Most often transfer effects in older adults are difficult to demonstrate and, when observed, they are reduced compared to younger adults (Buschkuehl et al., 2008; Li et al., 2008; Dahlin et al., 2008a,b; Karbach and Kray, 2009; Schmiedek et al., 2010; Richmond et al., 2011; Zinke et al., 2012). In accordance with this research, we observed larger training gains for younger than for older adults in one of the two criterion tasks (Span Board Forward) and one of the near-transfer tasks (Span Board Backward). However, younger and older adults did not differ in training and transfer effects in the two Digit Span tasks. It remains unclear why we observed age differences in the magnitude of gains for the Span Board tasks, but not for the Digit Span tasks. With regard to Digit Span, previous studies have not observed any improvements after WM training in older adults (Buschkuehl et al., 2008; Li et al., 2008; Dahlin et al., 2008b; Richmond et al., 2011). Future training studies should consider the approach suggested by Lövden et al. (2010), using established hierarchical structures of cognitive abilities instead of single tests (see also Schmiedek et al., 2010) to assess training and transfer effects. However, in our study performance gains on the PASAT as well as for the CFQ were also comparable in younger and older adults. These findings are in line with some previous studies (e.g., Bherer et al., 2006; Carretti et al., 2007) suggesting that our training paradigm is a sensitive means to detecting cognitive plasticity even in older individuals. This might reflect the adaptive algorithm used in our study, which provides a challenging task situation for the participants, the variety of verbal and non-verbal tasks used in the training program (i.e., domain-general instead of process-specific), as well as the structure and appearance of the training program.

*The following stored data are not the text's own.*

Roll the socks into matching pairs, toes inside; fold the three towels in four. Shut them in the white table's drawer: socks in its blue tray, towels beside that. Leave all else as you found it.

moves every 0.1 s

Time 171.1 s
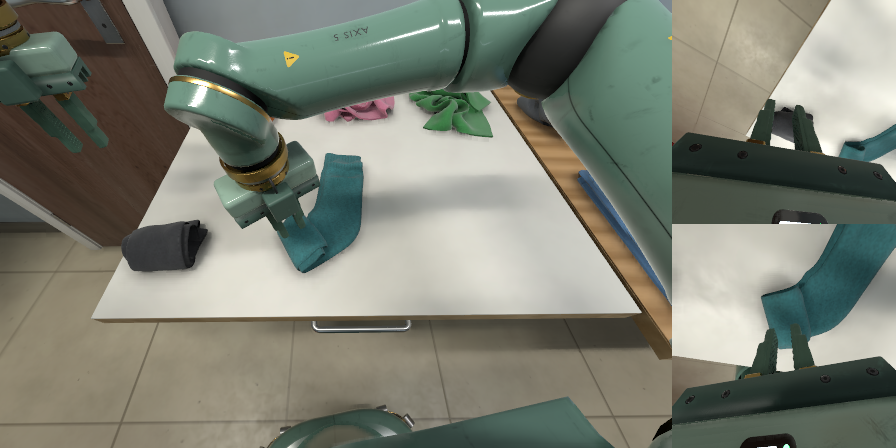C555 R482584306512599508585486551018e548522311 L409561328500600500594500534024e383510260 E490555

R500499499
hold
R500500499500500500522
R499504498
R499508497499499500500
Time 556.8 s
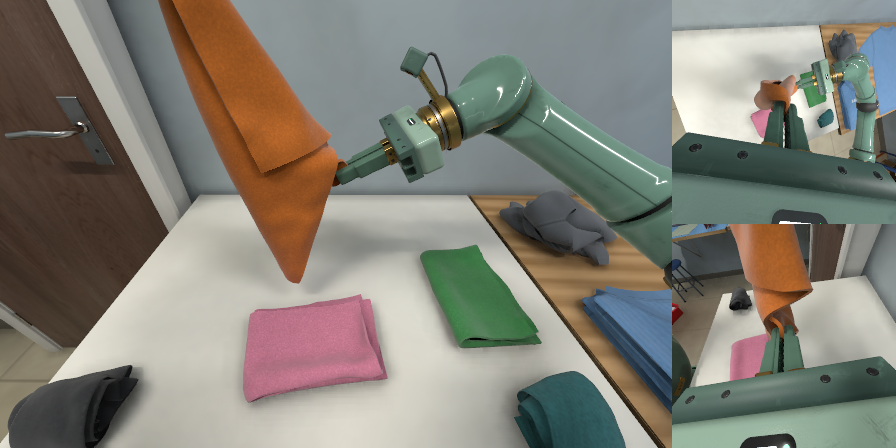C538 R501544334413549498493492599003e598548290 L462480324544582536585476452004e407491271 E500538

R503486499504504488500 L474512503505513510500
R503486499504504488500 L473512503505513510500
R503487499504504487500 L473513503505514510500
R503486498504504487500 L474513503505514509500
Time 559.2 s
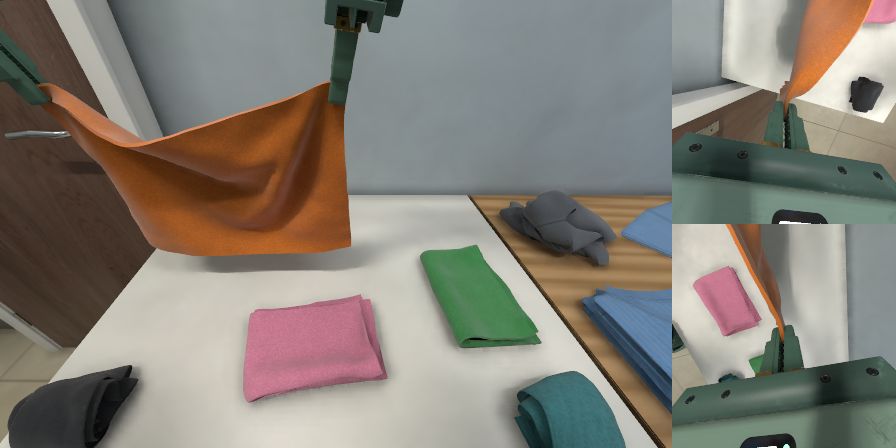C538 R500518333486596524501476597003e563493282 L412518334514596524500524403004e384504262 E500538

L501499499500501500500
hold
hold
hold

Younger as well as older adults reported less memory complains (CFQ) after adaptive WM training in comparison to participants in the active control groups. This was the case even though participants were blind to group assignment; hence placebo/expectancy effects would be an unlikely explanation for this finding. These self-reported cognitive improvements may have important implications for everyday cognitive functioning and should be investigated further in future studies (see also Richmond et al., 2011).

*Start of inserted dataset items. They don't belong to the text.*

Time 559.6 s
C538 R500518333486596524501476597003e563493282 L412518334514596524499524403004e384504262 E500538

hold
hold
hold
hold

The nature of our control group needs to be highlighted. To our knowledge, this is the first study in the aging domain using an active control group where individuals worked on the same task material as the experimental group, the only difference being that task difficulty was fixed at a low-level. The use of such an active control group (as opposed to no-contact controls or active controls performing different tasks) provides a conservative assessment of training effects, because the influence of various unspecific factors (e.g., stimulus-response mappings, motivation, test familiarity, performance anxiety, expectations) is attenuated (Zehnder et al., 2009; Shipstead et al., 2010). Although no direct measure of motivation was included in the present study, the uniformly high number of training sessions (i.e., 24.6 for younger adults and 23.5 for older adults) for the experimental and control groups (a minimum of only 20 sessions was required), speaks for highly engaged and committed participants in both training groups.

This conservative assessment of training and transfer gains strengthens the impact of our observed effects and suggests caution in comparing our results with other studies using passive control groups, especially in light of the fact that we observed comparable performance improvements for adaptive training groups and the controls for some of the transfer tasks (interference control, reasoning). To be able to disentangle different performance-influencing factors and to make assumptions about the value of adaptive training over low-level practice, future studies should include both active and passive (no-contact) control groups.

Conflict of Interest Statement

The authors declare that the research was conducted in the absence of any commercial or financial relationships that could be construed as a potential conflict of interest.

Acknowledgments

Yvonne Brehmer was funded by the Swedish Research Council for Working Life and Social Research through a FLARE postdoctoral grant announced by ERA-AGE. Helena Westerberg was supported by grants from the Swedish Research Council and Hjärnfonden. Lars Bäckman was supported by grants from the Swedish Research Council and Swedish Brain Power, an Alexander von Humboldt Research Award, and by a donation from the af Jochnick Foundation. The authors thank CogMed for allowing them access to the training program and David Söderman and Nicolas D'Hondt for assistance in data collection.

References

Baltes, P. B., Sowarka, D., and Kliegl, R. (1989). Cognitive training research on fluid intelligence in old age: what can older adults achieve by themselves? Psychol. Aging 4, 217–221.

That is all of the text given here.